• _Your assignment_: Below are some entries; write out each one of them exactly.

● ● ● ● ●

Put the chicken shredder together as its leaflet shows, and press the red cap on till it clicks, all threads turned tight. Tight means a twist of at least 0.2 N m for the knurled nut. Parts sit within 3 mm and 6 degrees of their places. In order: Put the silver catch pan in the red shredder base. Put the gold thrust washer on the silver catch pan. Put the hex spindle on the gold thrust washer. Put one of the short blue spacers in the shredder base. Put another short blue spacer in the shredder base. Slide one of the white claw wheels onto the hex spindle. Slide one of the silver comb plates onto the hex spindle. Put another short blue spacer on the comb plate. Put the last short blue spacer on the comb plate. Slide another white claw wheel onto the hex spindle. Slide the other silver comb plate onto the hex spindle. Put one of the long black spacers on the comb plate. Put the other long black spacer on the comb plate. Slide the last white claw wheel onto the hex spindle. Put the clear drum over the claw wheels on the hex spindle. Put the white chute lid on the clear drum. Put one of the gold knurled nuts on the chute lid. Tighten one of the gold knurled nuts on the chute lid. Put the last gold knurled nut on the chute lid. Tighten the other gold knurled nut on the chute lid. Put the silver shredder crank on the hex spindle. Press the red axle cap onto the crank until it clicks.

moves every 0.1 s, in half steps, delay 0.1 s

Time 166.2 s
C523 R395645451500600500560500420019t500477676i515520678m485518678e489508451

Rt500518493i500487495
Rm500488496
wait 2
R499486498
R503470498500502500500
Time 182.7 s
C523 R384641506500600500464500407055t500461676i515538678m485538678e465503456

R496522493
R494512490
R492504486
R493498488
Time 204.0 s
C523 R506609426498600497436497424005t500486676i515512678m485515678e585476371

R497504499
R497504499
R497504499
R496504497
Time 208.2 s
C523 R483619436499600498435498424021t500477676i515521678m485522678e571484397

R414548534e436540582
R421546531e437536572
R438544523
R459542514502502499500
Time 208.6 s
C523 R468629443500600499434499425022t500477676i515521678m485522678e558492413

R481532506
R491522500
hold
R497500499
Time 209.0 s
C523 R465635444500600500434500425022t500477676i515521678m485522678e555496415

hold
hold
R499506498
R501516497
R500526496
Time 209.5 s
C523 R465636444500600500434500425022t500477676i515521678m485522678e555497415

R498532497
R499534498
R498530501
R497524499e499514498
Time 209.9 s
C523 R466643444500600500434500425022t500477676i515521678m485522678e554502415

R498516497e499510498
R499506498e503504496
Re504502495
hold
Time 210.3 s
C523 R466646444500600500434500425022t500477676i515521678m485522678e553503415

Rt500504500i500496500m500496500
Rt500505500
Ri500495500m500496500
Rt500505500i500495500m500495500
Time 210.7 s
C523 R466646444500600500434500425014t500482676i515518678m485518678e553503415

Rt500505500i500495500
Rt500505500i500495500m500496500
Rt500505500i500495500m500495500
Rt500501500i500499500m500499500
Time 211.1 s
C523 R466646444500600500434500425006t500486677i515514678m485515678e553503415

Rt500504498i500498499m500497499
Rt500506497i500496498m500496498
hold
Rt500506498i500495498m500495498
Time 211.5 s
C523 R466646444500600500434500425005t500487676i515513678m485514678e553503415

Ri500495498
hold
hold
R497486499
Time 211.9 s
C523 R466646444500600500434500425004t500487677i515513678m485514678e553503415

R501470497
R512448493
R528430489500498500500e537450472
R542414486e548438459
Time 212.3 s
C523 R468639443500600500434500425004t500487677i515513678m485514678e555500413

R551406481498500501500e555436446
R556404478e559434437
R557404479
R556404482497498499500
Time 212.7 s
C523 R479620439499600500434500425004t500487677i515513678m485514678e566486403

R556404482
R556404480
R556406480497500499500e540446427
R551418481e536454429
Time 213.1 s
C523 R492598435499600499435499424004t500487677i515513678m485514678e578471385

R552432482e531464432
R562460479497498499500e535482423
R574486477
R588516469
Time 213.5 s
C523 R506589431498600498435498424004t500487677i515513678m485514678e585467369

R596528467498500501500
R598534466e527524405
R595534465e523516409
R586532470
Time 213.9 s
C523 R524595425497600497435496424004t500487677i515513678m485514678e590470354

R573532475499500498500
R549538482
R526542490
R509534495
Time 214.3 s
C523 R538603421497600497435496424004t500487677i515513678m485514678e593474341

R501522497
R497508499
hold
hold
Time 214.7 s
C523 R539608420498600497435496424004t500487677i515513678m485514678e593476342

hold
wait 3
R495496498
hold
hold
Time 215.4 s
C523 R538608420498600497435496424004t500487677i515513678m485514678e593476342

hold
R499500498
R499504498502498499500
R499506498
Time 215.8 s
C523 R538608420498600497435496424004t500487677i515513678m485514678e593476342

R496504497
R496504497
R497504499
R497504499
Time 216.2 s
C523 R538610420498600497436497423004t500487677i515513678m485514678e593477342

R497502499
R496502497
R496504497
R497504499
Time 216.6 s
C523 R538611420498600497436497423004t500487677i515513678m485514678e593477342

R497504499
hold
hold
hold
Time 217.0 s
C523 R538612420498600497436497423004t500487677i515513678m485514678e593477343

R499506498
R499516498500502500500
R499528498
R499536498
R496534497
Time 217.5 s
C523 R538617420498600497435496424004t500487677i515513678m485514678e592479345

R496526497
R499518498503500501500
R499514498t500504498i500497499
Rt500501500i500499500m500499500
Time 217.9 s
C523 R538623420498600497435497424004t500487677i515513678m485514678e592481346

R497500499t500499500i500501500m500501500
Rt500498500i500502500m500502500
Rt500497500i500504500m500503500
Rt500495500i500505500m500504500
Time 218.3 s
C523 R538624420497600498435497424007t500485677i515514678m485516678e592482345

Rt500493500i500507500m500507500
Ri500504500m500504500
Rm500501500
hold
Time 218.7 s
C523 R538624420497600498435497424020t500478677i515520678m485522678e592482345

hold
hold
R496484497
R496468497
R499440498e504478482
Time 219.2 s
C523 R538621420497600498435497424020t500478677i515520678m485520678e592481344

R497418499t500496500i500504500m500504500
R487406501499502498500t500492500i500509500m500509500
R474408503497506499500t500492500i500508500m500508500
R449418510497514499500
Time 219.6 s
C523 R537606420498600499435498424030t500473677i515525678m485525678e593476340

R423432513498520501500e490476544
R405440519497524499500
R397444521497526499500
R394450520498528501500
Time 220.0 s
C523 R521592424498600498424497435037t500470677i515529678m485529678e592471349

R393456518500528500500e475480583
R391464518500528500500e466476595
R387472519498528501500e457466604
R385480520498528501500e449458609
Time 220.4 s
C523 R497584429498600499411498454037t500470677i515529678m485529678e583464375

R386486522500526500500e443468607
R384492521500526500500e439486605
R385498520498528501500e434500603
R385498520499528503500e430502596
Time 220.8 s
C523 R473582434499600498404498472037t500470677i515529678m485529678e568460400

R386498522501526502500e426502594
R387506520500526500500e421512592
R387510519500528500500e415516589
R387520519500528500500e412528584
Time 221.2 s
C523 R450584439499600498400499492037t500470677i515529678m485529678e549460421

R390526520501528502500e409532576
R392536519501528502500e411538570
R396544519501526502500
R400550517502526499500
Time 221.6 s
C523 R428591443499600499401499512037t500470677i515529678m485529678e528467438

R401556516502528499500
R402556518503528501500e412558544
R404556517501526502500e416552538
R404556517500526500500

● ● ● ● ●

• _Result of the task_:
Put the chicken shredder together as its leaflet shows, and press the red cap on till it clicks, all threads turned tight. Tight means a twist of at least 0.2 N m for the knurled nut. Parts sit within 3 mm and 6 degrees of their places. In order: Put the silver catch pan in the red shredder base. Put the gold thrust washer on the silver catch pan. Put the hex spindle on the gold thrust washer. Put one of the short blue spacers in the shredder base. Put another short blue spacer in the shredder base. Slide one of the white claw wheels onto the hex spindle. Slide one of the silver comb plates onto the hex spindle. Put another short blue spacer on the comb plate. Put the last short blue spacer on the comb plate. Slide another white claw wheel onto the hex spindle. Slide the other silver comb plate onto the hex spindle. Put one of the long black spacers on the comb plate. Put the other long black spacer on the comb plate. Slide the last white claw wheel onto the hex spindle. Put the clear drum over the claw wheels on the hex spindle. Put the white chute lid on the clear drum. Put one of the gold knurled nuts on the chute lid. Tighten one of the gold knurled nuts on the chute lid. Put the last gold knurled nut on the chute lid. Tighten the other gold knurled nut on the chute lid. Put the silver shredder crank on the hex spindle. Press the red axle cap onto the crank until it clicks.

moves every 0.1 s, in half steps, delay 0.1 s

Time 166.2 s
C523 R395645451500600500560500420019t500477676i515520678m485518678e489508451

Rt500518493i500487495
Rm500488496
wait 2
R499486498
R503470498500502500500
Time 182.7 s
C523 R384641506500600500464500407055t500461676i515538678m485538678e465503456

R496522493
R494512490
R492504486
R493498488
Time 204.0 s
C523 R506609426498600497436497424005t500486676i515512678m485515678e585476371

R497504499
R497504499
R497504499
R496504497
Time 208.2 s
C523 R483619436499600498435498424021t500477676i515521678m485522678e571484397

R414548534e436540582
R421546531e437536572
R438544523
R459542514502502499500
Time 208.6 s
C523 R468629443500600499434499425022t500477676i515521678m485522678e558492413

R481532506
R491522500
hold
R497500499
Time 209.0 s
C523 R465635444500600500434500425022t500477676i515521678m485522678e555496415

hold
hold
R499506498
R501516497
R500526496
Time 209.5 s
C523 R465636444500600500434500425022t500477676i515521678m485522678e555497415

R498532497
R499534498
R498530501
R497524499e499514498
Time 209.9 s
C523 R466643444500600500434500425022t500477676i515521678m485522678e554502415

R498516497e499510498
R499506498e503504496
Re504502495
hold
Time 210.3 s
C523 R466646444500600500434500425022t500477676i515521678m485522678e553503415

Rt500504500i500496500m500496500
Rt500505500
Ri500495500m500496500
Rt500505500i500495500m500495500
Time 210.7 s
C523 R466646444500600500434500425014t500482676i515518678m485518678e553503415

Rt500505500i500495500
Rt500505500i500495500m500496500
Rt500505500i500495500m500495500
Rt500501500i500499500m500499500
Time 211.1 s
C523 R466646444500600500434500425006t500486677i515514678m485515678e553503415

Rt500504498i500498499m500497499
Rt500506497i500496498m500496498
hold
Rt500506498i500495498m500495498
Time 211.5 s
C523 R466646444500600500434500425005t500487676i515513678m485514678e553503415

Ri500495498
hold
hold
R497486499
Time 211.9 s
C523 R466646444500600500434500425004t500487677i515513678m485514678e553503415

R501470497
R512448493
R528430489500498500500e537450472
R542414486e548438459
Time 212.3 s
C523 R468639443500600500434500425004t500487677i515513678m485514678e555500413

R551406481498500501500e555436446
R556404478e559434437
R557404479
R556404482497498499500
Time 212.7 s
C523 R479620439499600500434500425004t500487677i515513678m485514678e566486403

R556404482
R556404480
R556406480497500499500e540446427
R551418481e536454429
Time 213.1 s
C523 R492598435499600499435499424004t500487677i515513678m485514678e578471385

R552432482e531464432
R562460479497498499500e535482423
R574486477
R588516469
Time 213.5 s
C523 R506589431498600498435498424004t500487677i515513678m485514678e585467369

R596528467498500501500
R598534466e527524405
R595534465e523516409
R586532470
Time 213.9 s
C523 R524595425497600497435496424004t500487677i515513678m485514678e590470354

R573532475499500498500
R549538482
R526542490
R509534495
Time 214.3 s
C523 R538603421497600497435496424004t500487677i515513678m485514678e593474341

R501522497
R497508499
hold
hold
Time 214.7 s
C523 R539608420498600497435496424004t500487677i515513678m485514678e593476342

hold
wait 3
R495496498
hold
hold
Time 215.4 s
C523 R538608420498600497435496424004t500487677i515513678m485514678e593476342

hold
R499500498
R499504498502498499500
R499506498
Time 215.8 s
C523 R538608420498600497435496424004t500487677i515513678m485514678e593476342

R496504497
R496504497
R497504499
R497504499
Time 216.2 s
C523 R538610420498600497436497423004t500487677i515513678m485514678e593477342

R497502499
R496502497
R496504497
R497504499
Time 216.6 s
C523 R538611420498600497436497423004t500487677i515513678m485514678e593477342

R497504499
hold
hold
hold
Time 217.0 s
C523 R538612420498600497436497423004t500487677i515513678m485514678e593477343

R499506498
R499516498500502500500
R499528498
R499536498
R496534497
Time 217.5 s
C523 R538617420498600497435496424004t500487677i515513678m485514678e592479345

R496526497
R499518498503500501500
R499514498t500504498i500497499
Rt500501500i500499500m500499500
Time 217.9 s
C523 R538623420498600497435497424004t500487677i515513678m485514678e592481346

R497500499t500499500i500501500m500501500
Rt500498500i500502500m500502500
Rt500497500i500504500m500503500
Rt500495500i500505500m500504500
Time 218.3 s
C523 R538624420497600498435497424007t500485677i515514678m485516678e592482345

Rt500493500i500507500m500507500
Ri500504500m500504500
Rm500501500
hold
Time 218.7 s
C523 R538624420497600498435497424020t500478677i515520678m485522678e592482345

hold
hold
R496484497
R496468497
R499440498e504478482
Time 219.2 s
C523 R538621420497600498435497424020t500478677i515520678m485520678e592481344

R497418499t500496500i500504500m500504500
R487406501499502498500t500492500i500509500m500509500
R474408503497506499500t500492500i500508500m500508500
R449418510497514499500
Time 219.6 s
C523 R537606420498600499435498424030t500473677i515525678m485525678e593476340

R423432513498520501500e490476544
R405440519497524499500
R397444521497526499500
R394450520498528501500
Time 220.0 s
C523 R521592424498600498424497435037t500470677i515529678m485529678e592471349

R393456518500528500500e475480583
R391464518500528500500e466476595
R387472519498528501500e457466604
R385480520498528501500e449458609
Time 220.4 s
C523 R497584429498600499411498454037t500470677i515529678m485529678e583464375

R386486522500526500500e443468607
R384492521500526500500e439486605
R385498520498528501500e434500603
R385498520499528503500e430502596
Time 220.8 s
C523 R473582434499600498404498472037t500470677i515529678m485529678e568460400

R386498522501526502500e426502594
R387506520500526500500e421512592
R387510519500528500500e415516589
R387520519500528500500e412528584
Time 221.2 s
C523 R450584439499600498400499492037t500470677i515529678m485529678e549460421

R390526520501528502500e409532576
R392536519501528502500e411538570
R396544519501526502500
R400550517502526499500
Time 221.6 s
C523 R428591443499600499401499512037t500470677i515529678m485529678e528467438

R401556516502528499500
R402556518503528501500e412558544
R404556517501526502500e416552538
R404556517500526500500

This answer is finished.